Le serpent se mord la queue. Voilà comment est construit réglementairement le « cercle vicieux » qui empêche les
nationaux de pratiquer ce mode d’exploitation commercial des navires le plus répandu dans le monde. Il faut savoir
que ces règles ne sont imposables et opposables qu’aux Algériens résidents qui souhaitent investir dans ce créneau.

Monopole inversé :

La nature ayant horreur du vide, ces blocages ont donné lieu à deux phénomènes qui font très mal.

– Quelques Algériens ont décidé d’expatrier leurs capitaux et d’investir à l’étranger en créant des sociétés pour
réaliser des opérations de transport en lignes régulières sur l’Algérie par le biais de l’affrètement de navires, et ce, au
grand bonheur des pays qui les accueillent où ils créent des emplois et paient des impôts.

– Des étrangers, venus de toutes parts, se sont rués sur le marché algérien des transports maritimes en créant des
lignes régulières sans aucune formalité particulière, contrairement à celles imposées aux nationaux.

– Les importateurs de marchandises homogènes comme les céréales, le bois, le ciment, le rond à béton, le sucre, etc.,
passaient des contrats d’achat en coût et fret (C&F) laissant le soin au vendeur de choisir du navire et de négocier le
montant du fret maritime, montant qui sera intégré dans la facture de vente de la marchandise et transféré le plus
simplement du monde sans aucune autorisation préalable.

Compte tenu des besoins immenses en matière de moyens de transport maritime générés par les importations
massives durant les 15 dernières années, d’une part, et de l’affaiblissement de l’armement national, d’autre part, une
situation de monopole « inversé » a été créée, au profit de transporteurs étrangers, mettant le pays en danger,
sachant que presque tout est importé pour la satisfaction des besoins nationaux.

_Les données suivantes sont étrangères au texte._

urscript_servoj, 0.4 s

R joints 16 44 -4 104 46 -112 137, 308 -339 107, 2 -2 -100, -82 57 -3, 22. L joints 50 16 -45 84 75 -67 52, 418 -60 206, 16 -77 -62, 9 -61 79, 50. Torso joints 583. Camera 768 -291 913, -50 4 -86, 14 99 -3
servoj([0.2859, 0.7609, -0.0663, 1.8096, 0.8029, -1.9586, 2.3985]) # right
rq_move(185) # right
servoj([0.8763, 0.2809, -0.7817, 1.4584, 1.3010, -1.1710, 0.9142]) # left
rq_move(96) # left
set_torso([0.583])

N’ayant pas de chiffres précis, mais partant du ratio coût du transport/valeur des importations, il est facile d’imaginer
les montants exorbitants qui ont fait l’objet de transfert à l’étranger.

Ainsi, avec le recul, il est possible de dire que cette situation très préjudiciable apporte un démenti cinglant aux
rédacteurs de la législation actuelle qui ont posé tous ces verrous empêchant le développement des affrètements par
les nationaux au motif de protéger le pavillon national.

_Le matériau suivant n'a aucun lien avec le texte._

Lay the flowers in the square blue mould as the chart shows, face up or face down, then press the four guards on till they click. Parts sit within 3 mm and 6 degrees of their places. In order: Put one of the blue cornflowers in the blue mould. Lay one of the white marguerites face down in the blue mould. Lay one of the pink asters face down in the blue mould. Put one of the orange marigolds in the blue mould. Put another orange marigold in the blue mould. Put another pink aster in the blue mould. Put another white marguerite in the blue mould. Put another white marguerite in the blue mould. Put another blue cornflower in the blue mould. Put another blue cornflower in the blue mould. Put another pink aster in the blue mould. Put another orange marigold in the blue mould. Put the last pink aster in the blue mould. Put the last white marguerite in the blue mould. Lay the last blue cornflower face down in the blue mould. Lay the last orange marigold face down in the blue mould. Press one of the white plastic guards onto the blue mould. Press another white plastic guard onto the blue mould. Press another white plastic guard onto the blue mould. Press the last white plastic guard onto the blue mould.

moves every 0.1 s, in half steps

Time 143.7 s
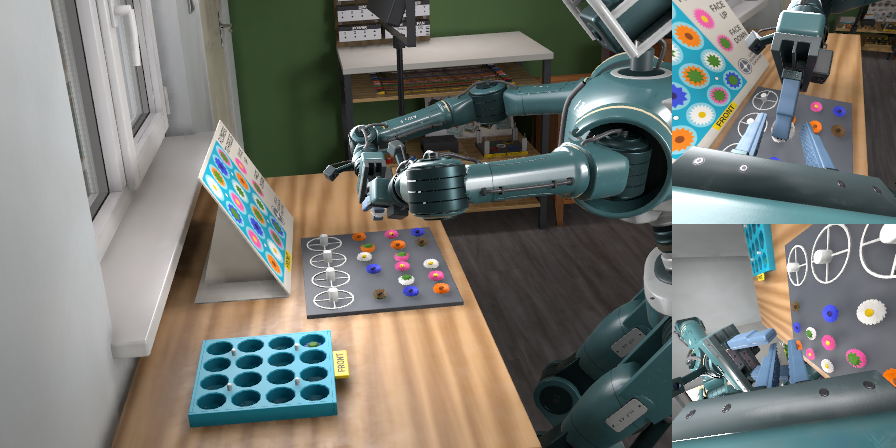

De tout ce qui précède, il devient clair que l’urgence, aujourd’hui, est à la libéralisation, réelle et sans préalable, des
activités d’affrètement des navires au profit des personnes physiques de nationalité algérienne ou morales de droit
algérien détenues en majorité par des Algériens résidents.

En matière d’affrètement, la liberté des conventions est totale ; les deux parties étant considérées comme de poids
économique égal, les législations nationales n’édictent pas de règles impératives. Elles sont seulement supplétives à la
volonté des parties. Pour cela, le verrou à faire sauter se trouve dans l’article 04 du décret 08-57 du 6 février 2008
fixant les conditions et les modalités de concession d’exploitation des services de transport maritime, déjà cité plus,
notamment l’alinéa 05 qui impose comme préalable d’être armateur, condition qu’aucun Etat au monde n’impose à
ses concitoyens.

Le rôle de l’Etat consistera en le développement de la formation dans les métiers de courtage d’affrètement et de tous
les métiers annexes nécessaires afin d’éviter le recours à l’expertise étrangère.